Mas quando a gente é preto, a história é outra. Nosso passado vem com um manual de instruções diferente: "Esquece isso aí", "Isso já foi", "Supera". Como se a escravidão fosse só um capítulo fechado nos livros de história, e não uma ferida que ainda sangra hoje.
Nossos ancestrais foram arrancados da África, acorrentados, estuprados, mortos, torturados. Foram tratados como mercadoria por séculos. E aí a gente ouve que tem que virar a página? Como?
A verdade é que o racismo não é coisa do passado. Ele tá no presente, vivo e cruel. Tá no jovem preto sendo abordado de forma violenta pela polícia. Tá na mulher preta humilhada no trabalho. Tá na violência que mata um de nós a cada 23 minutos. Tá no olhar de desconfiança quando entramos num elevador.

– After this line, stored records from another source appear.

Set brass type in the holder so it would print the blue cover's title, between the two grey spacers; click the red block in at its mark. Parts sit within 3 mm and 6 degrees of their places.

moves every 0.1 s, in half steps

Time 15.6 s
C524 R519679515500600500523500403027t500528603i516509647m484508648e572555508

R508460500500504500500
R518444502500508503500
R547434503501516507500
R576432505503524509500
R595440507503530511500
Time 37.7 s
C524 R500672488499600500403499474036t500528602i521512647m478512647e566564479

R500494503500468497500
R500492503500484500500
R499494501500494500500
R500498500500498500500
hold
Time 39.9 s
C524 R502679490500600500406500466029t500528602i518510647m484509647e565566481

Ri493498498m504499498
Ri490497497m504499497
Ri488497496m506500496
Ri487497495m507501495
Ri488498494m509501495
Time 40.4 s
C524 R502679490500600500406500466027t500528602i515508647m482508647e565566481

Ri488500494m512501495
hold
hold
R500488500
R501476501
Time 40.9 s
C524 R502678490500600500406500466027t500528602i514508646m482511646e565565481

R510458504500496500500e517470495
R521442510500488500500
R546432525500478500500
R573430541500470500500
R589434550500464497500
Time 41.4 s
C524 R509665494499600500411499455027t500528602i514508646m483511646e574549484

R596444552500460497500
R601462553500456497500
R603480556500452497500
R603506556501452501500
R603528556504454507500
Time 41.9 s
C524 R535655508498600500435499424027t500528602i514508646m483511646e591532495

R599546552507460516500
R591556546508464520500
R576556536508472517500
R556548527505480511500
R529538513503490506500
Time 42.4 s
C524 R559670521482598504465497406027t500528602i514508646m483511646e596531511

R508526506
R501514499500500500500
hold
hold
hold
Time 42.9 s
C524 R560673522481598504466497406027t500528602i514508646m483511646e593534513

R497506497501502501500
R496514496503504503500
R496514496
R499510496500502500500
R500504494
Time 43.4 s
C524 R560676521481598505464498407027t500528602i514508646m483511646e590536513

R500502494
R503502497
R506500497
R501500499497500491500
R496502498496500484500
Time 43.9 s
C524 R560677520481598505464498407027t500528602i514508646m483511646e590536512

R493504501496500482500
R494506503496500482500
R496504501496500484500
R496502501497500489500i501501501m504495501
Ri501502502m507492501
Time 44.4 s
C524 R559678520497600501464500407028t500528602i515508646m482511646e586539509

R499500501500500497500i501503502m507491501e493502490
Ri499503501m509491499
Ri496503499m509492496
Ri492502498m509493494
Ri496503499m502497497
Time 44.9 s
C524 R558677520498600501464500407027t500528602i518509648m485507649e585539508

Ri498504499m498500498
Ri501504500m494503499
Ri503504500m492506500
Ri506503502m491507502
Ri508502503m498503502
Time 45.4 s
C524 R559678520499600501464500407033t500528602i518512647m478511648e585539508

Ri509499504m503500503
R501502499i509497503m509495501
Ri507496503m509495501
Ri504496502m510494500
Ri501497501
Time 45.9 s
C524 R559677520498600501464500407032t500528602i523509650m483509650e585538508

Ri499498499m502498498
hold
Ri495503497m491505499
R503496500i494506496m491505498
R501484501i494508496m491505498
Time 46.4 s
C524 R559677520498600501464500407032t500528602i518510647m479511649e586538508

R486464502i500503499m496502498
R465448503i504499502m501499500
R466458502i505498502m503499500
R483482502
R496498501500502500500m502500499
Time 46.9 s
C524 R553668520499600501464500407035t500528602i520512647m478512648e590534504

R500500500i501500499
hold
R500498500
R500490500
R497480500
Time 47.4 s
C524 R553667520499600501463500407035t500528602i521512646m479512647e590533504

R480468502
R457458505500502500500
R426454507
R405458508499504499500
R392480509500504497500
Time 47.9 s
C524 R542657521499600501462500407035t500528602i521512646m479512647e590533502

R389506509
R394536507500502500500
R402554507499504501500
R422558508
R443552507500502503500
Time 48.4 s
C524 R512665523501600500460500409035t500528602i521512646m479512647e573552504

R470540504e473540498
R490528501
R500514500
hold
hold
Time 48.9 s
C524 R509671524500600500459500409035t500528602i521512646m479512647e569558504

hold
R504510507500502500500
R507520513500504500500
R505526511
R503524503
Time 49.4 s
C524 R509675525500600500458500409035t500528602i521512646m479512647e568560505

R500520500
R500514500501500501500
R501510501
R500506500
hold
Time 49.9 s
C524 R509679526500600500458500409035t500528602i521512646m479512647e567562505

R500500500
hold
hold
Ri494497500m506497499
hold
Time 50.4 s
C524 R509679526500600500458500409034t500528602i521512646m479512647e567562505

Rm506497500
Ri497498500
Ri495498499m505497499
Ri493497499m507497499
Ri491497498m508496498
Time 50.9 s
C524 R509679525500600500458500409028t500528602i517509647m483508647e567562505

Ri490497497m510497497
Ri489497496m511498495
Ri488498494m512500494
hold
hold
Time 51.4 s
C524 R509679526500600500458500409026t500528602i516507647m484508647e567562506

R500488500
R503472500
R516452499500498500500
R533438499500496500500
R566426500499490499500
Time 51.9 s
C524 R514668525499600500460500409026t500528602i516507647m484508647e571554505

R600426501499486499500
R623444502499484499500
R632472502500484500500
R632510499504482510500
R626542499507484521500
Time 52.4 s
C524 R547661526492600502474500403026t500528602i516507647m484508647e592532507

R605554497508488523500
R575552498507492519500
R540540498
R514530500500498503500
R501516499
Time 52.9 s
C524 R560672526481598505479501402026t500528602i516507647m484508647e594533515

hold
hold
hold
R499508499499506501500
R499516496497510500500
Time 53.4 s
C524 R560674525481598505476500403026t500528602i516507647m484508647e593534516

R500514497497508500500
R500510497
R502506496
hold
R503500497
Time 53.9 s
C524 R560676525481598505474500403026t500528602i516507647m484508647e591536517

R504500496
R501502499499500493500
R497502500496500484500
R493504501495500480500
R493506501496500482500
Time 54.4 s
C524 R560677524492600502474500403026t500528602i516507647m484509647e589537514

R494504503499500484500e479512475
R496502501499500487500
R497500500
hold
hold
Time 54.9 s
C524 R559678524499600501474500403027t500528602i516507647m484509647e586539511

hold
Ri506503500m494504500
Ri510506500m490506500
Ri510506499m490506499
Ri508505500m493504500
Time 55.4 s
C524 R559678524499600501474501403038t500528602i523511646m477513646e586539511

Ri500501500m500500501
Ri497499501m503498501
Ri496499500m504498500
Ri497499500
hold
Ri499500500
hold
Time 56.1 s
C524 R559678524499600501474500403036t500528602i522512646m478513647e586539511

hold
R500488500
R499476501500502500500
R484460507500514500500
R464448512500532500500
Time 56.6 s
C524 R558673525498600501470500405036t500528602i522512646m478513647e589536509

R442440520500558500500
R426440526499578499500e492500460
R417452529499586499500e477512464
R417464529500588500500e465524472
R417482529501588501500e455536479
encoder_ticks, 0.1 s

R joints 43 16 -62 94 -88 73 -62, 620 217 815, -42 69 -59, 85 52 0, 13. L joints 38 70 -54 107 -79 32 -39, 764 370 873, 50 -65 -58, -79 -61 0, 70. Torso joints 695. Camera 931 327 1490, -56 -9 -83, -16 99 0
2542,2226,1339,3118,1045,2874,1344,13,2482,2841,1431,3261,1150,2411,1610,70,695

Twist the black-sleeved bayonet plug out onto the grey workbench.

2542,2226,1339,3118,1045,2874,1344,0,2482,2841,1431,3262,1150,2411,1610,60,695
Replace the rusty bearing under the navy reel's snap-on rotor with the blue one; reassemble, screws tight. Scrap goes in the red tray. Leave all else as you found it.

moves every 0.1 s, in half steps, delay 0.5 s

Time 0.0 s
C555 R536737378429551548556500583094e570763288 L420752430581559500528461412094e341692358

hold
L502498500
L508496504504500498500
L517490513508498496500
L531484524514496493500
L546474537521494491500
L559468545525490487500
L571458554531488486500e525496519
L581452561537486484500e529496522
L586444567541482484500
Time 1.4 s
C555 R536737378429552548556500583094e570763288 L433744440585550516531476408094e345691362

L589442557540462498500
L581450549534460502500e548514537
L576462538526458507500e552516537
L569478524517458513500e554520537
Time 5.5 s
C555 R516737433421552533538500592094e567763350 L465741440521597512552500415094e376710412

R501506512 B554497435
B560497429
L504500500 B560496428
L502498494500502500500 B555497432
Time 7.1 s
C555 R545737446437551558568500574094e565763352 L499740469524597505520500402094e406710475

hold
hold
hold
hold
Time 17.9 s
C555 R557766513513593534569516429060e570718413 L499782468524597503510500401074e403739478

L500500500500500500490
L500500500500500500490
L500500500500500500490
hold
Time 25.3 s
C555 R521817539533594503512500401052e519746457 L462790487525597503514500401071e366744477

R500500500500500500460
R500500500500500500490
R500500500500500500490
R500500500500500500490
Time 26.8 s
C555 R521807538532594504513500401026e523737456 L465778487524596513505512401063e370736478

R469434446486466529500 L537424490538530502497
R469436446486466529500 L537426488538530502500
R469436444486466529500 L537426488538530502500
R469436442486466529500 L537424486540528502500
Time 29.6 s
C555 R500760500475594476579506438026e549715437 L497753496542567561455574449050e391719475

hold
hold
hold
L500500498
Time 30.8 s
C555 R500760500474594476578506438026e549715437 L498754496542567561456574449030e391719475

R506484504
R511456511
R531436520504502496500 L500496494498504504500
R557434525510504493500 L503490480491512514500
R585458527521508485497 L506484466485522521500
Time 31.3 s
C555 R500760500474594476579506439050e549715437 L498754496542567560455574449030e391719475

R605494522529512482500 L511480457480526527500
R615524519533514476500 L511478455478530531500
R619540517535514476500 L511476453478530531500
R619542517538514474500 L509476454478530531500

Não dá pra simplesmente "esquecer" quando a cada dia o presente nos lembra que nosso sangue ainda vale menos. O racismo é estrutural, tá nas fundações dessa sociedade. E a gente precisa falar sobre isso sem papas na língua, sem medo de ser chamado de "vitimista".
Enquanto a dor dos outros é tratada como história, a nossa dor é tratada como mimimi, frescura. Essa é a real. E enquanto isso não mudar, a gente vai continuar sim com a memória viva, porque o nosso passado ainda é o nosso presente.
A gente não quer pena. Quer respeito. Quer justiça. E pra isso, primeiro precisam parar de nos pedir para esquecer quem somos e de onde viemos.